Pertanyaan kita mengapa reformasi menjadi sesuatu yang lebih penting bagi mereka, jangan jangan kedepan mereka juga akan bicara tentang reformasi TNI. Pembenci ya tetap pembenci apapun dimata mereka semua salah dan merekalah yang paling benar didunia ini.

Tebak saja sendiri siapa yang pernah bermasalah dengan hukum/Polri, dan siapa yang pernah dipecat dari jabatannya karena dianggap gagal. Macam betul saja kata orang Medan.
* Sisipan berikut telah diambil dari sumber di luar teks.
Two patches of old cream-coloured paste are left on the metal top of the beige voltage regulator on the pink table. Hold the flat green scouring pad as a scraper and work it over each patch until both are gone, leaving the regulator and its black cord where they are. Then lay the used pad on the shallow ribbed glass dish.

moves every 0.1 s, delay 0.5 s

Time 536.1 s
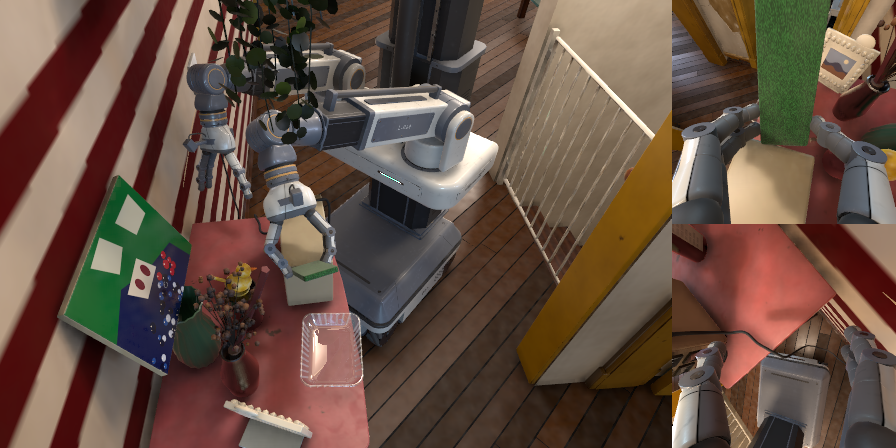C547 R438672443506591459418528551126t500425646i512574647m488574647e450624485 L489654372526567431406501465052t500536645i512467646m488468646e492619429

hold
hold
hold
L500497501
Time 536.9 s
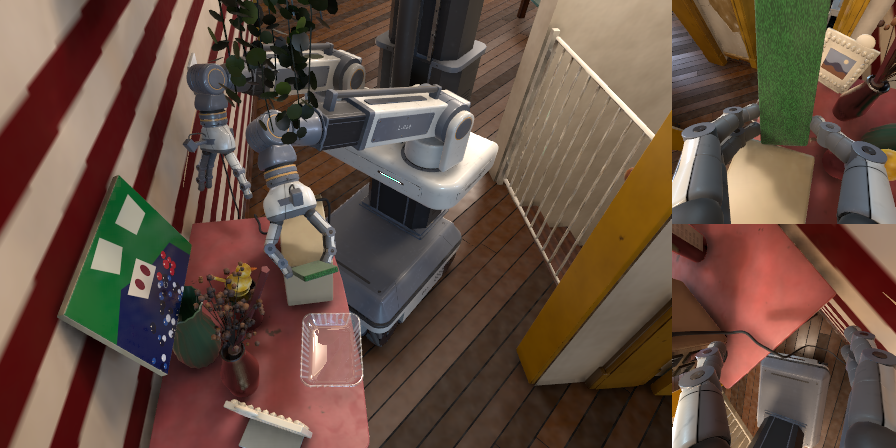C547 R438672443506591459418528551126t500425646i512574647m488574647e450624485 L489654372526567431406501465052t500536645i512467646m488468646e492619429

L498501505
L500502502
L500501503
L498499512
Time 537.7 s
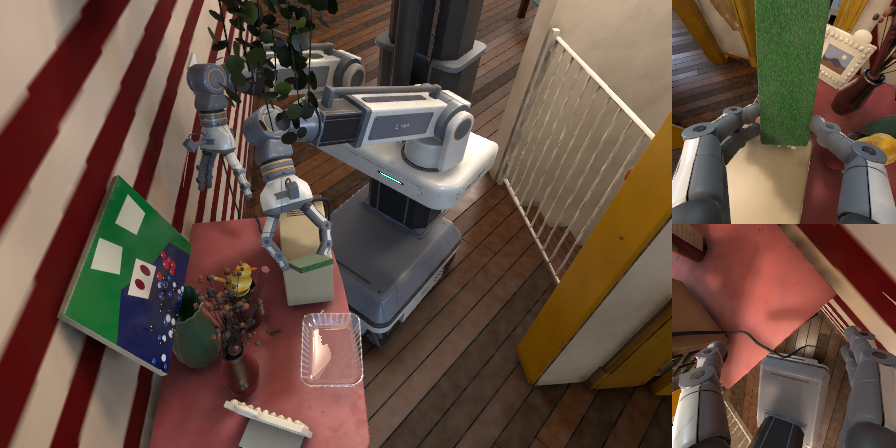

“Sejak era walikota Solo, Jokowi kerap menggunakan diplomasi meja makan hingga presiden 2 periode. Apakah Prabowo pun ke-arah itu, baguslah. Kita tunggu saja apa alasan mereka sebenarnya mengapa sangat pro-reformasi Polri, dan mengapa yang mengusung adalah Menhan Syafri, kok bukan Menkopolhukam?, ehehe”, jawab PimRed menanggapi.

(Rigel,B/Red-01/Foto.ist)

Please follow and like us:
error0
fb-share-icon20
Tweet 20
fb-share-icon20

Tinggalkan Balasan

Alamat email Anda tidak akan dipublikasikan. Ruas yang wajib ditandai *

error

Anda suka dengan berita ini ?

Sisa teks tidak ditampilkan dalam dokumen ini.